Lo que no parecía más que una simple onda tropical en pocos días se transformó en un huracán con vientos de hasta 185 kilómetros por hora, catalogándose en la categoría 5, que impactó a la Región Autónoma del Atlántico Norte, RAAN, el 4 de septiembre del 2007, una de las zonas olvidadas por los diferentes gobiernos centrales y de las más pobres del país, con grandes problemas para la obtención de agua segura para el consumo humano y con el flagelo de enfermedades como el dengue.

En apenas cinco horas, según datos oficiales, el fenómeno meteorológico echó abajo los esfuerzos de las comunidades de la zona: al menos 30 mil familias fueron afectadas, desaparecieron 133 personas, se contabilizaron 112 muertes, quedando 10 mil 145 viviendas destruidas y 10 mil 149 casas semidestruidas. Pero eso no fue todo, las inundaciones contaminaron 9 mil 94 pozos, y destruyó 123 mil 757 manzanas de siembras, terminando con el 96 por ciento de pérdidas en los cultivos agrícolas de la zona.

Después del huracán “Félix” la ayuda internacional no se dejó esperar y comenzó responder con la mitigación inmediata de elementos básicos como alimentos, frazadas, colchones y plástico, entre otras cosas.

Con visión de desarrollo social

Posterior a la ayuda inmediata, la Organización de Naciones Unidas, en conjunto con organizaciones internacionales como la Unión Europea, que no duda en destinar fondos para sólidas iniciativas sociales, han planificado proyectos que más allá de la mitigación están encaminados con una visión al desarrollo social.

Carlos Tomasi, PNUD, mencionó que uno de los grandes logros del programa de ayuda fue la representación de instituciones gubernamentales nacionales, la sociedad civil, Unión Europea y Naciones Unidas.

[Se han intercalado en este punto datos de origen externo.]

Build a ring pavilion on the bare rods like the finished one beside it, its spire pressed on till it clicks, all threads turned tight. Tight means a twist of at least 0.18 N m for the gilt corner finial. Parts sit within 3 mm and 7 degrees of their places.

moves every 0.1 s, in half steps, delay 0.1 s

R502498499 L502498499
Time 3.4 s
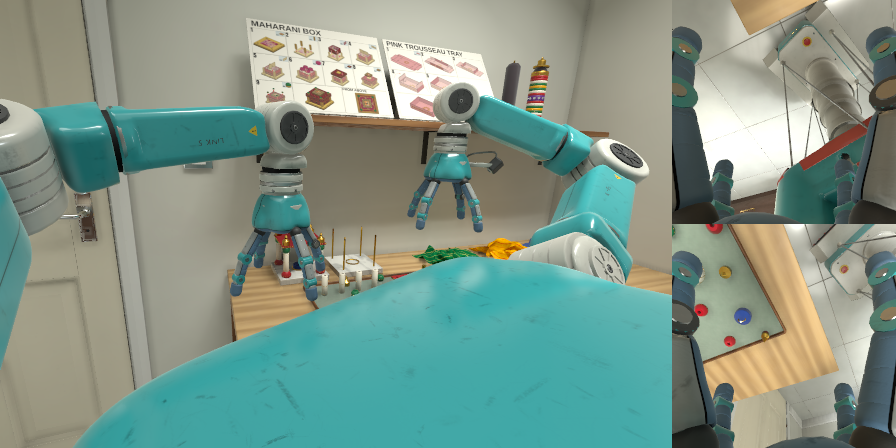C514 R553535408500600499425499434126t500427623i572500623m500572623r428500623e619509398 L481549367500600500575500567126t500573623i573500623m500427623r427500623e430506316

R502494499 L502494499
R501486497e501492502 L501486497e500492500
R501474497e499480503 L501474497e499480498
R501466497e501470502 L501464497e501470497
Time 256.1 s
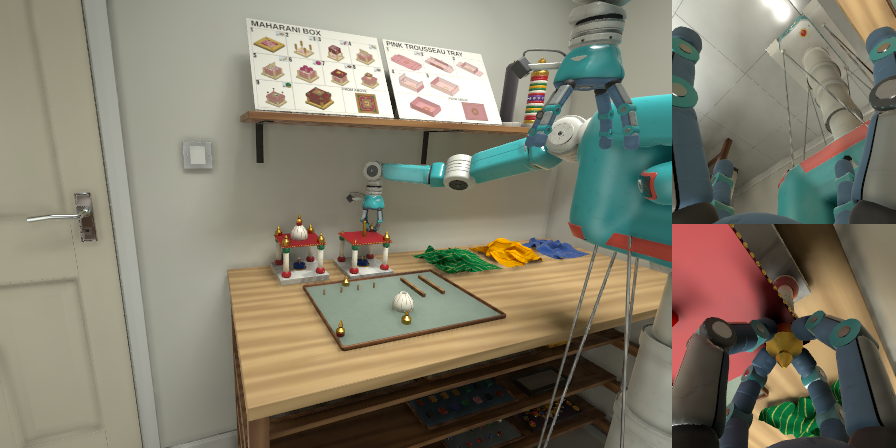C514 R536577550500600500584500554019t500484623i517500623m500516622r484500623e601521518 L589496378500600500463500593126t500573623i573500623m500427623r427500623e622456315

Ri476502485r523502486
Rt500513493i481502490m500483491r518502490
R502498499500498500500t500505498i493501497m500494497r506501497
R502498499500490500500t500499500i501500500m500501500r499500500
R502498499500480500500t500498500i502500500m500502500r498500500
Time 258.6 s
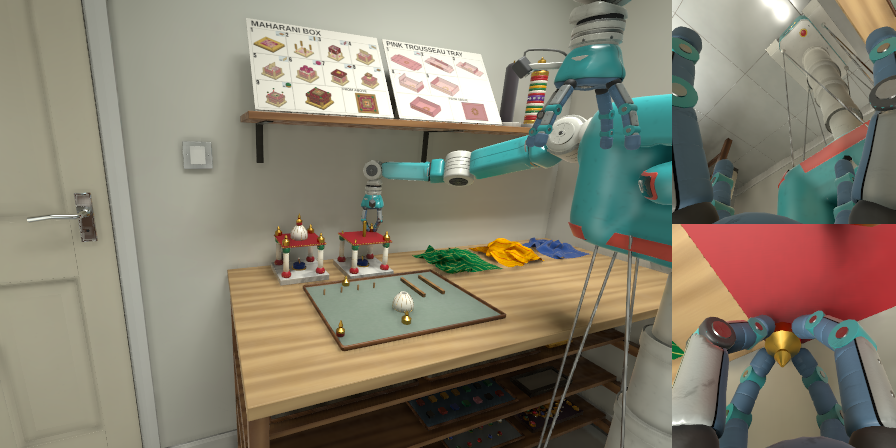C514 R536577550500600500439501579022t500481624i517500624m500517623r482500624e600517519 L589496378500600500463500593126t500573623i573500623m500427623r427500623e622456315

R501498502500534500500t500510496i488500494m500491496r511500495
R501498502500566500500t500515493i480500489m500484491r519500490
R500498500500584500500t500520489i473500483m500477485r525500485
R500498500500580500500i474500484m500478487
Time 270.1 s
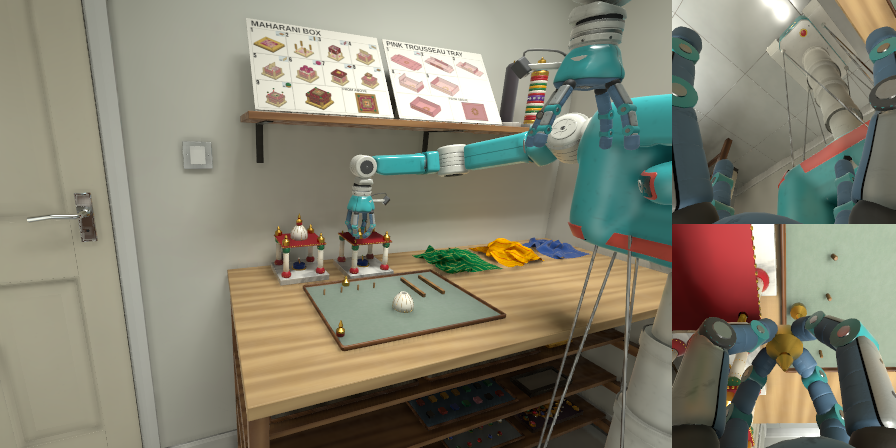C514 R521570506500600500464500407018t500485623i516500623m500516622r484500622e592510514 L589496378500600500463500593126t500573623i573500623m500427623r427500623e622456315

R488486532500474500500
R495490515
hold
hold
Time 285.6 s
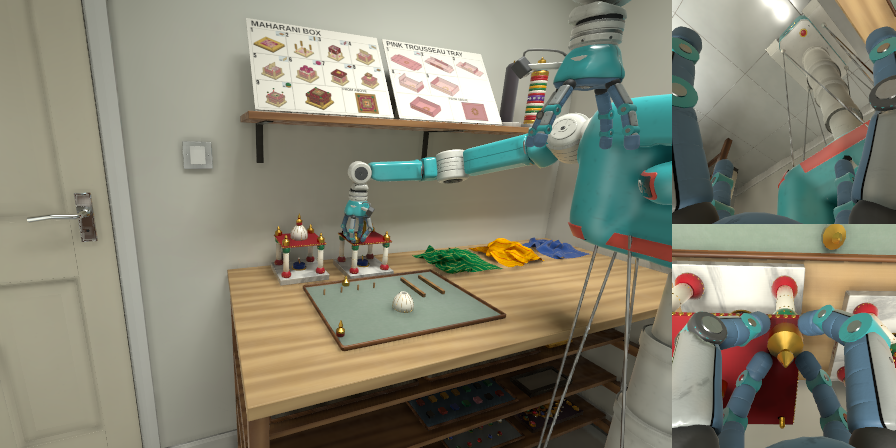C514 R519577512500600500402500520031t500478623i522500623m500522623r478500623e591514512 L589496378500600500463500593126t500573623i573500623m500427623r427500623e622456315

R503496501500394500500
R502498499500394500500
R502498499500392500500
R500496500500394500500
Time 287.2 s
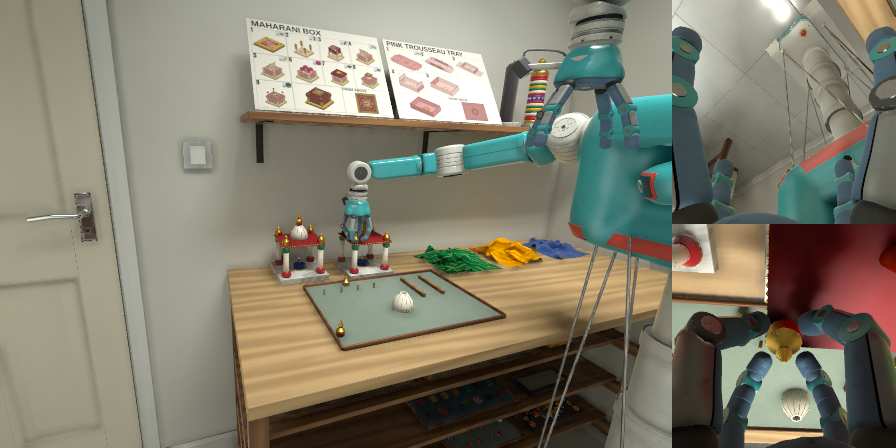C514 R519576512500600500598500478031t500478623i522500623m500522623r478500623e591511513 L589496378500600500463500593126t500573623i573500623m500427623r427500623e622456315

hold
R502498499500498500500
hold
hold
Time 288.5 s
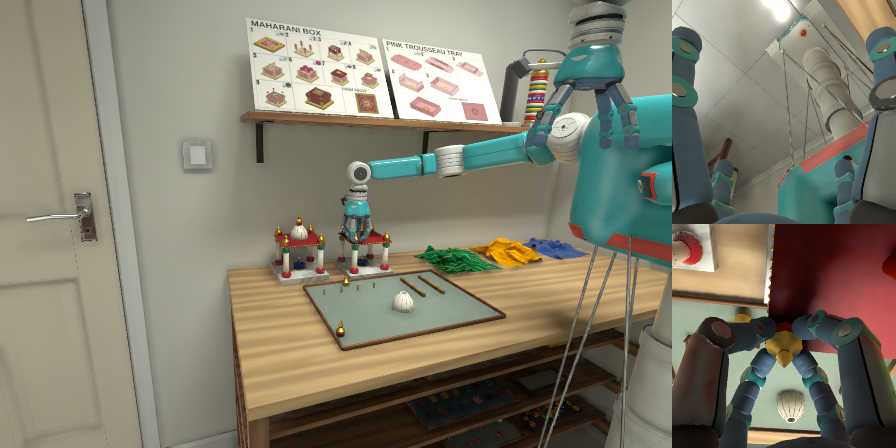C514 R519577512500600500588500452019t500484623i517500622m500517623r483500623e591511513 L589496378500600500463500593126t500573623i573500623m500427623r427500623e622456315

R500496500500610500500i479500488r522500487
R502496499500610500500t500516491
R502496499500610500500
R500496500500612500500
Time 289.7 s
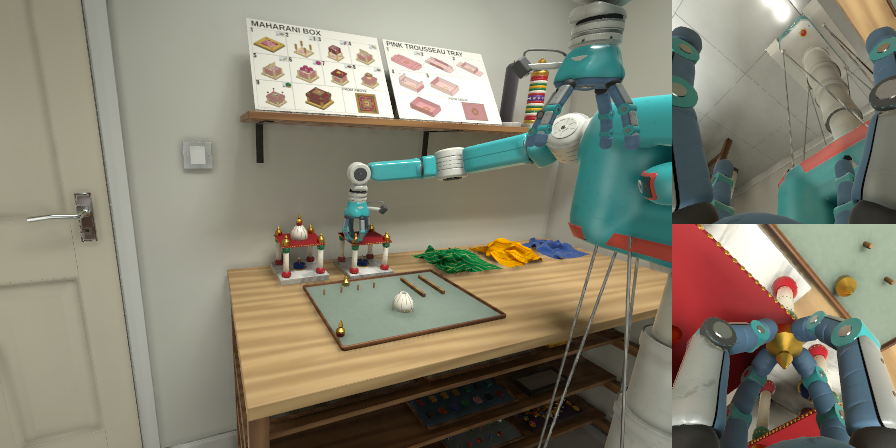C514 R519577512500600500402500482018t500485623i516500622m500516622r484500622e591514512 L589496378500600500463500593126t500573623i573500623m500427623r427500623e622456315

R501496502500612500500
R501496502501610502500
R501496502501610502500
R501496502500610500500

Explicó que la idea de la participación de los actores locales en la implementación de programas y sostenimiento está de cara al sostenimiento y mejoramiento de los mismos. Algo que la comunidad internacional en el año 2000 estableció en la Declaración de los Objetivos del Milenio.

Bajo ese concepto nació el programa de Apoyo para la “Rehabilitación y reconstrucción de las áreas afectadas por el huracán Félix”, en la RAAN, el cual cuenta con 24 proyectos en una inversión de aproximadamente 10.5 millones de dólares.

Óscar Aguilar, coordinador de programa, indica que éste cuenta con fondos de la Unión Europea y es ejecutados por el Programa de Naciones Unidas para el Desarrollo, PNUD.

“Primero fue la emergencia, luego la rehabilitación y ahora es el apoyo al desarrollo”, expresa Aguilar, agregando que el objetivo es promover la estabilidad socio-económica e inter-étnica en la RAAN. Además, promueve la recuperación sustentable de infraestructura crítica de agua potable y saneamiento, así como recursos para la recuperación de medios de vida y la generación de ingresos para 10 mil familias que representan el 25 por ciento de la población afectada por el huracán Félix.

Por su parte, el señor Mendel Goldstein, embajador de la Unión Europea en Nicaragua, dijo que partieron de una situación de desastre, para generar procesos de desarrollo sostenible.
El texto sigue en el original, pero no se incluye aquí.